Evidently, there has been some sort of apocalypse in this story – not nuclear war, but some other total annihilation, in which all living creatures have been reduced to piles of ash. It’s a shame, because the piece has quite a tense opening: what will these evil aliens do? How will humanity survive? Once you realise everybody’s already dead, the story rather loses its impact. Still, there’s a dark humour to it, watching psychopathic aliens amble about the world, bent on domination but finding none to dominate. I almost wish they’d found somebody to torture, but alas, no such luck. Watching the aliens attempt to discern where the humans went results in some interesting dialogue, and one hilarious moment involving a shampoo advert. However, I wasn’t overly sold on the Wanderers as “fog creatures” – reads too much like “nebulous alien things that I didn’t take the time to (literally) flesh out.”
The Wanderers were delighted by the dark side of human imagination, and presumed it to be our primary nature. If you factor in our implied self-destruction, and note the emphasis Stufflebeam places on “too much [resources] spent on production of entertainments,” it isn’t hard to guess at her argument: evil begets evil, so indulging in our darker, more twisted tastes will ultimately bring about our doom. Or something. Admittedly, it could also be that she simply dislikes gory films. Whatever the thoughts behind this piece, Stufflebeam does bring up one interesting point. The Wanders come to Earth because, “[we knew] you would open your mouths in complaint and tell us you would destroy us but that it would delight you to be forced to try.” It would delight us to be forced to try to destroy… It’s an intriguing idea.
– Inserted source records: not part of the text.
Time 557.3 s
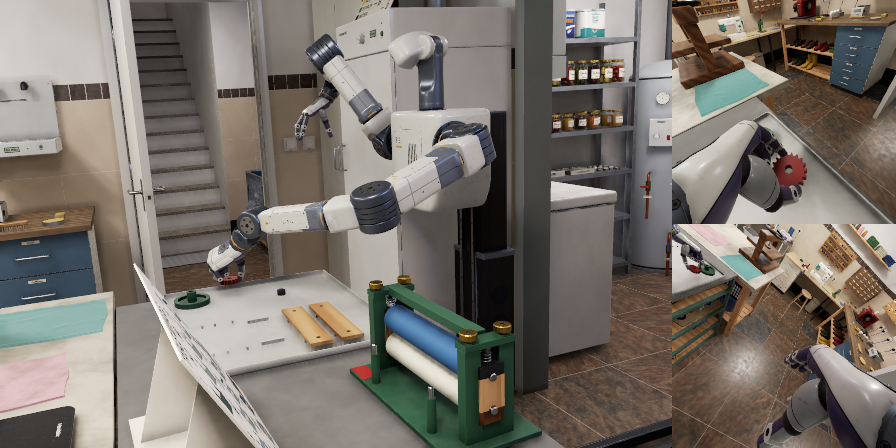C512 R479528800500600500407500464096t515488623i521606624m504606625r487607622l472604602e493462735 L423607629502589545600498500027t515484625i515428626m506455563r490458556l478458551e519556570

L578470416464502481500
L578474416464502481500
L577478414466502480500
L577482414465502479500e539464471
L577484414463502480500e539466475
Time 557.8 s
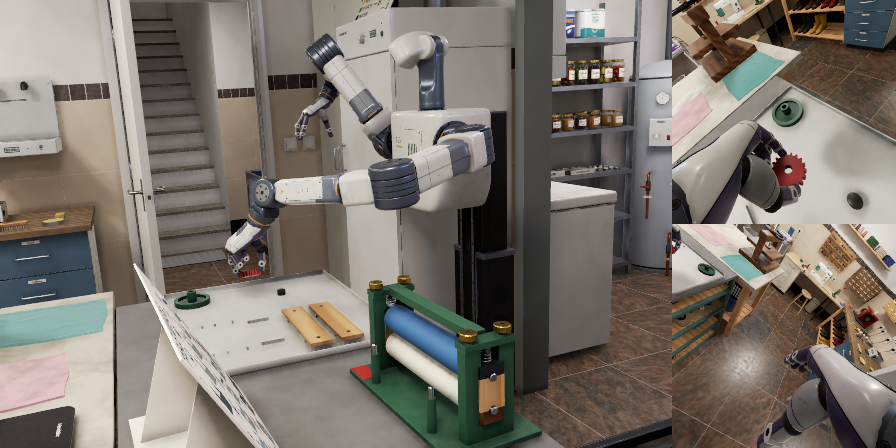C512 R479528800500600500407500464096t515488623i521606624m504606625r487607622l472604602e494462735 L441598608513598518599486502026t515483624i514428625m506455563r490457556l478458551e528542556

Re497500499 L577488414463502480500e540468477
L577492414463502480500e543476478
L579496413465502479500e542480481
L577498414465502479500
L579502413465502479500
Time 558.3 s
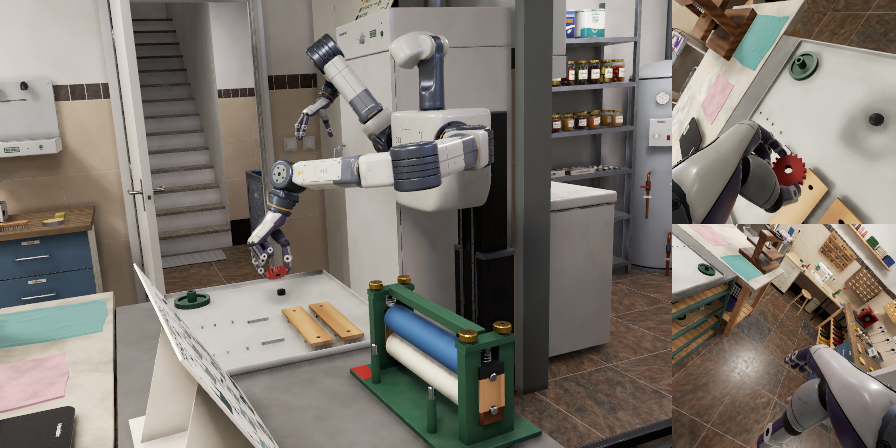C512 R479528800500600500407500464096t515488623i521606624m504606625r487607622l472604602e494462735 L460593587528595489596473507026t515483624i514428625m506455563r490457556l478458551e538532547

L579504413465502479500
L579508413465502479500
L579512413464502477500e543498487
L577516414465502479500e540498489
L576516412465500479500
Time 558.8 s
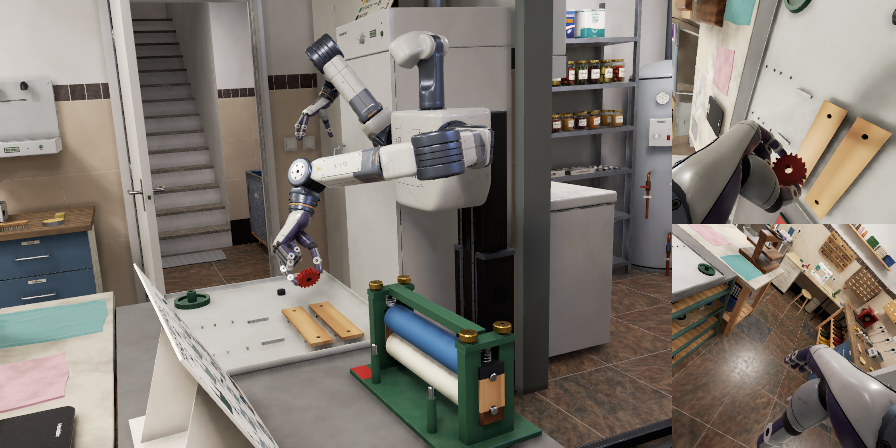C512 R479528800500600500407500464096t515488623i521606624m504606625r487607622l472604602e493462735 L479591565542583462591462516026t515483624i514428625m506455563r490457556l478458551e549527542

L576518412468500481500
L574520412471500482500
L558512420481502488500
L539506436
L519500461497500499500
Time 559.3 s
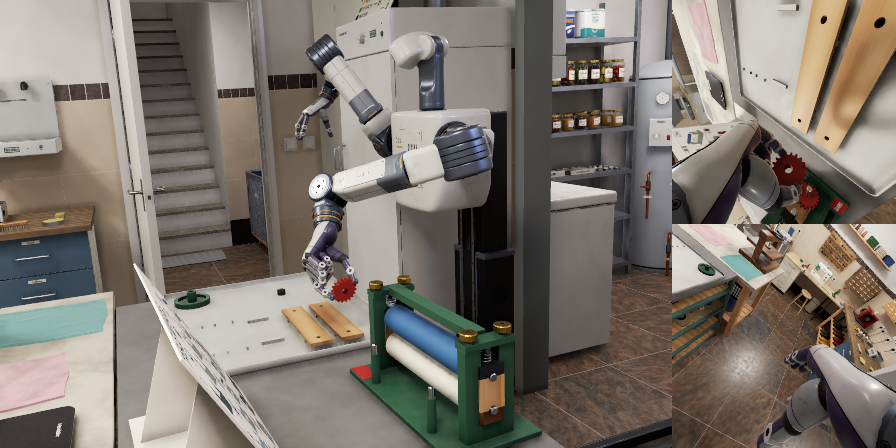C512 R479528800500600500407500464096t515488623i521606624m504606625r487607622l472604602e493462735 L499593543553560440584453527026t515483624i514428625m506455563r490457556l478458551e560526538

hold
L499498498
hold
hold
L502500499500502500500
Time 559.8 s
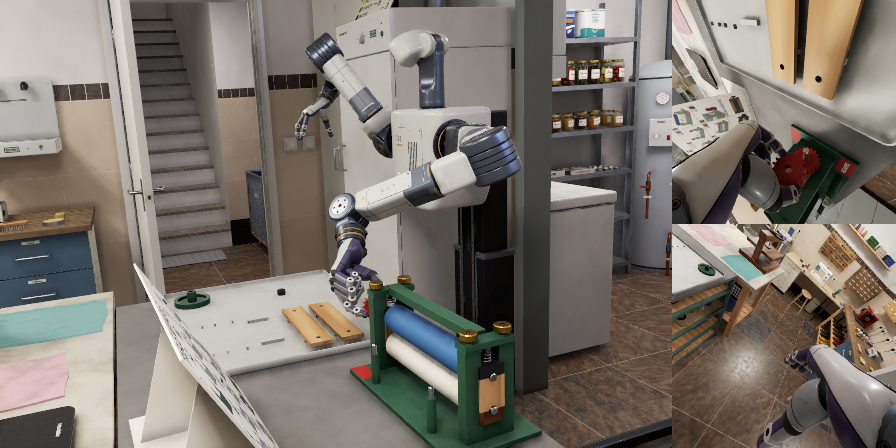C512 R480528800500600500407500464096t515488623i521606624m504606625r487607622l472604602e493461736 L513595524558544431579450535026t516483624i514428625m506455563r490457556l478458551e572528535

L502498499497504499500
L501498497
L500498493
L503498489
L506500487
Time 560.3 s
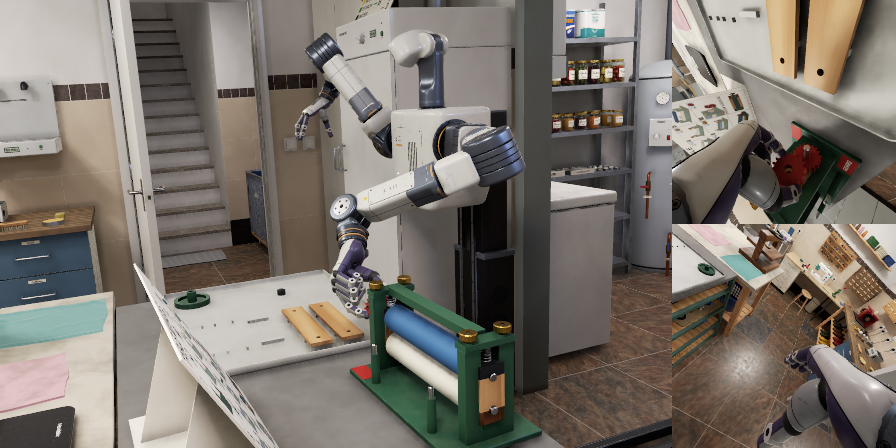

“Vacant Spaces” by Greg Kurzawa
In Greg Kurzawa’s latest piece, humanity has finally gouged out its own foothold in the stars. Well, almost. Using scavenged alien technology (hey, see any derelict FTL drives floating around nearby?), humans are piecing together their own interstellar existence, and the salvage trade is booming. Shepard and his pilot Caine are on a routine operation. But when their tug reaches its far-flung destination, the old alien wreck may not be as simple to collect as they’d thought. For one thing, when one’s body and mind become separated, it gets a little more difficult to function.
“Vacant Spaces” is an inoffensive little tale about a space adventure gone pear-shaped. There is little here to criticise, but that is largely because there is little here, period. The piece is near plotless, and revolves around the fact that outside our solar system, Shepard and Caine’s minds become disconnected from their bodies. Kurzawa likens the effect to that of a deep-sea creature dying if it is brought to the surface, due to a lack of (water) pressure. It’s a cool idea, and given his background in theology, I can see where it comes from; I get the feeling he places a lot of faith in the “what do I do if my body dies while my mind is elsewhere?” conundrum. And I daresay that many a fulfilling debate can be had about it. But rather than write a story using his “pressure” concept, Kurzawa appears to have simply constructed a world in which to house it, then bolted on some aliens at the end to shake things up a bit.
As such, I’m neither for, nor against this piece. If I have one concrete criticism, it’s that the ending is far too abrupt. They say you should always leave ’em wanting more, but this one feels like it’s still missing a few pages – it’s annoying, not tantalising. I’m not entirely sure what the vacant spaces are either, but it’s a toss-up between “our bodies” and “the alien junk that humans are scavenging.” I’m leaning towards the former. Read it for the sake of reading the final piece of the issue, but expect your interest to be piqued right at the end, and then firmly denied.